Elsewhere, however, there are signs that he was not entirely relaxed about losing power and influence within the movement. Directly before the congress of July 2007 he prepared two pieces for the party newspaper, Attariq Al Jadid. These were headed, "In all candour" in the Arab language section and "Question mark" in the francophone section. They were not included in the special Party Congress edition of the paper, and in an open letter to readers published in August 2008 Harmel explained why he had not written for the paper again, because of management conditions imposed in respect of his contributions.

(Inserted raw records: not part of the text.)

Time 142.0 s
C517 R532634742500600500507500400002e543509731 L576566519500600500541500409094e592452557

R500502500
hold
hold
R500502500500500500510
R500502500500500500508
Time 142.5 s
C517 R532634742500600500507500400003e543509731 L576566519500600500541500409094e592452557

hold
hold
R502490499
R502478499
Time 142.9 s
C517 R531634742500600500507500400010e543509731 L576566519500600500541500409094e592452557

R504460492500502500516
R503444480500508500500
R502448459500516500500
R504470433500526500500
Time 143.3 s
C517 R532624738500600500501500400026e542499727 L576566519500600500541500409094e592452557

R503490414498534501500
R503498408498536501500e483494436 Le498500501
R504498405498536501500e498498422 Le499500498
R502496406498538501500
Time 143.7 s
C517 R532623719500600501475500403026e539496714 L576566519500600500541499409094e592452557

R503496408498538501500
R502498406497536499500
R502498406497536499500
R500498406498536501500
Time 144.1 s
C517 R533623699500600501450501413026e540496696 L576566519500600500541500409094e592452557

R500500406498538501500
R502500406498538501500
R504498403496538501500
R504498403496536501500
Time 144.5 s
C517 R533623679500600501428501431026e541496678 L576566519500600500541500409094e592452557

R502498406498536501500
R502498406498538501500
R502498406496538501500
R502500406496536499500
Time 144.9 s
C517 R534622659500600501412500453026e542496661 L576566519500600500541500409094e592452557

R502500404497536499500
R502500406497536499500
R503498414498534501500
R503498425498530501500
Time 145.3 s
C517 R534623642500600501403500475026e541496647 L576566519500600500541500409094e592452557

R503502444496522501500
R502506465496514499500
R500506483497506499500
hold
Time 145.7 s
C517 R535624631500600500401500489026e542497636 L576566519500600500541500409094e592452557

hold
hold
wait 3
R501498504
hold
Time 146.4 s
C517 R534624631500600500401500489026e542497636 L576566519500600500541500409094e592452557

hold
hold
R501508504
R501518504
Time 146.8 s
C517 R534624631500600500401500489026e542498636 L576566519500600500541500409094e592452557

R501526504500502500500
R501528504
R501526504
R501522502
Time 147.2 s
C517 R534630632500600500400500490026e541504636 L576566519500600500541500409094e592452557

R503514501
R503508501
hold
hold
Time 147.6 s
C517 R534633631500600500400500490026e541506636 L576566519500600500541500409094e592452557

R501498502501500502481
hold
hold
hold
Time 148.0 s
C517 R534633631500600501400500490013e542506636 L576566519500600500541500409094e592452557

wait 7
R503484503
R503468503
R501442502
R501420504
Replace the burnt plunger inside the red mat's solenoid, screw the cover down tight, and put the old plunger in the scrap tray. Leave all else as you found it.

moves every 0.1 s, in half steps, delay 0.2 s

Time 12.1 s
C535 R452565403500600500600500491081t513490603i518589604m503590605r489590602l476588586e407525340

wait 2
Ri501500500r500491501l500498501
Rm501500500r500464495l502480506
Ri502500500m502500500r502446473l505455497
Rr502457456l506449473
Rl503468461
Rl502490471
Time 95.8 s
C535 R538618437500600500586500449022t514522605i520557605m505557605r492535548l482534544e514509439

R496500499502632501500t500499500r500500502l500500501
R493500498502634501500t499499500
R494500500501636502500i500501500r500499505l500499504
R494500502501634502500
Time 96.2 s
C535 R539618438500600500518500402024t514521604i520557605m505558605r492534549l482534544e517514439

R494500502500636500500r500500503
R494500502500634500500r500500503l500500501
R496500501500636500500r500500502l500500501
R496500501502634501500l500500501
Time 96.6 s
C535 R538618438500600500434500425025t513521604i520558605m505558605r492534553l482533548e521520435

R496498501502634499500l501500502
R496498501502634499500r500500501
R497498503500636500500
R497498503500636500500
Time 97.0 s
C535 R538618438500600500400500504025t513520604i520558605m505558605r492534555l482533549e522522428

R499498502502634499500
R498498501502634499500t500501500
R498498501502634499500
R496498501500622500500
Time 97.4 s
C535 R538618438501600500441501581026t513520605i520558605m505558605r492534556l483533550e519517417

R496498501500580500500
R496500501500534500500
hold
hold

In 2007 he insisted in an interview that he had laid down all control organisational responsibility of his own will, also explaining that the 2007 party congress had never specified the nature of his role as Honorary Party President, which some had been content to leave as a fudge in a way that was less than comradely and that shocked him. But he insisted that he was nevertheless not riled by the situation. The choices had been his own, made with a good conscience, and it was "normal" that others would take over.

In 2008 President Ben Ali appointed him to the Chamber of Advisors, which was the upper house under Tunisia's bicameral legislative structure. The category under which he was nominated was that of "personalities and national experts" ("personnalités et les compétences nationales") which meant that he took the seat vacated by the lawyer, Habib Achour.

Mohamed Harmel died on 18 September 2011. Paying tribute, his successor Ahmed Brahim declared that Tunisia had lost a great patriot and great fighter in the service of the people, for democracy and progress.